I proceeded to plane 8 minutes timed, stopping the timer each time I ran out of edge and had to cut some width off with the cordless saw, and then resuming again planing with the timer on.

Far better results

I didn’t bother trying to make this take longer and test several irons against the Magnacut iron – I just wanted to see if the same task could be a little better. By feel, too, the shorts that I had were a little more agreeable than all of the bed slat boards, but they’re still hard maple, and I didn’t baby them.

The edge damage this time is far more minor, and this is an iron that has a better feel of being something I could live with. It’s now slower to hone, but that’s a trade we expect to make with plane irons. I should wear almost as long as V11 in an idealized situation.

Magnacut 150x – after grinding of significant length – typical minor damage. This is inconsequential and most of the length of the edge used looks like this or better. Regular honing will remove all of it, which is important.
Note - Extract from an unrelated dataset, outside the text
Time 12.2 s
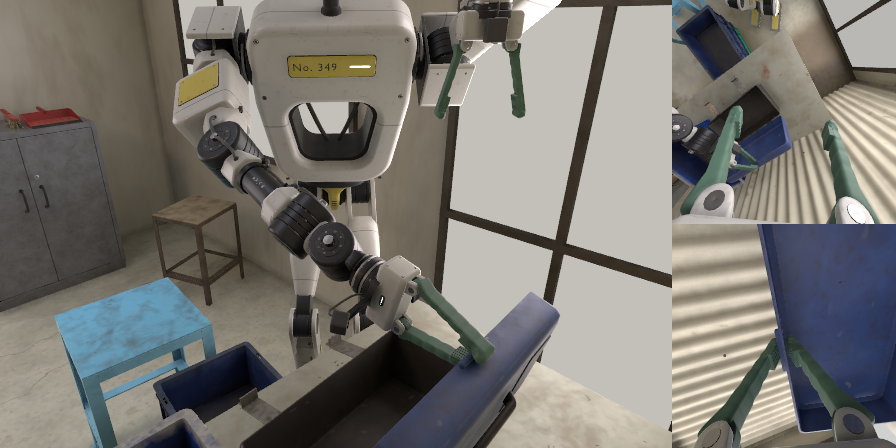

We always want to have an edge that has damage no deeper than regular honing because the talk of “stopping to grind out nicks” is something that sounds good in a Pop Wood article, but you will tire of it about like you would a girlfriend who is never there on time but OK otherwise. It makes you wait for something you don’t need to wait for.

Magnacut 150x – typical minor deflection – but even at that, not occurring on much edge length and not worrisome.

Only one more signficant deflection occurred. Fortunately, you don’t have to ask if this is a carry-over from the prior test as I removed a lot of edge length grinding the bevel back.

Magnacut 150x – worst damage encountered in the third test. Wide, but note how shallow it is. Not as bad to hone out. Note that the wear doesn’t look as significant. The wood could be a little more favorable – wear appears to show up as darkness in these pictures.

This is a resounding difference vs the factory edge, both in feel and in the depth of defects. None of these will leave large topographical lines and most probably won’t leave anything you can discern, and a full wear cycle may remove a good bit of them.

Too, with that, just minor buffing (and not edge life reducing large amounts in nature) could also eliminate the defects. And this is on interrupted hard maple.

I am glad I didn’t sit on this, though I no longer have the fervor for testing, I do have it for fairness.

I didn’t expect that the initial edge would be a little underhard (my perception, not proven), but I also didn’t expect because of that, that we’d see a big improvement. As little different as these may look vs. the earlier, the difference is drastic – from intolerable, to usable and practical, at least from these tests.

How much would you have to grind off? I don’t know. I don’t have any qualms about grinding length off of irons and cutting an entire new bevel, but this is a steel that doesn’t tolerate excess heat, so if you are the type who can’t grind without burning carbon steel, you may just want to wait it out if this is a characteristic of all irons.

I mentioned in the prior post that we like to see almost all of the edge totally undamaged, and in this case, almost all of it is.

Now, I can go set the cap close and wear a “cup” of steel out of the back of the iron by letting shavings ride it and we’ll see if we can find a more copious reef of carbides to look at. The point? Only curiosity.

I think this would make a wonderful kitchen knife, but it is out of my league for shop heat treating for the most part.

Though it’s of no consequence here, the other save on this is that I can safely unload this iron – safely as in all in good conscience, and if it had not improved, I’d be more or less forced to keep it and maybe segment it into two very expensive stainless marking knives. I really didn’t want to do that.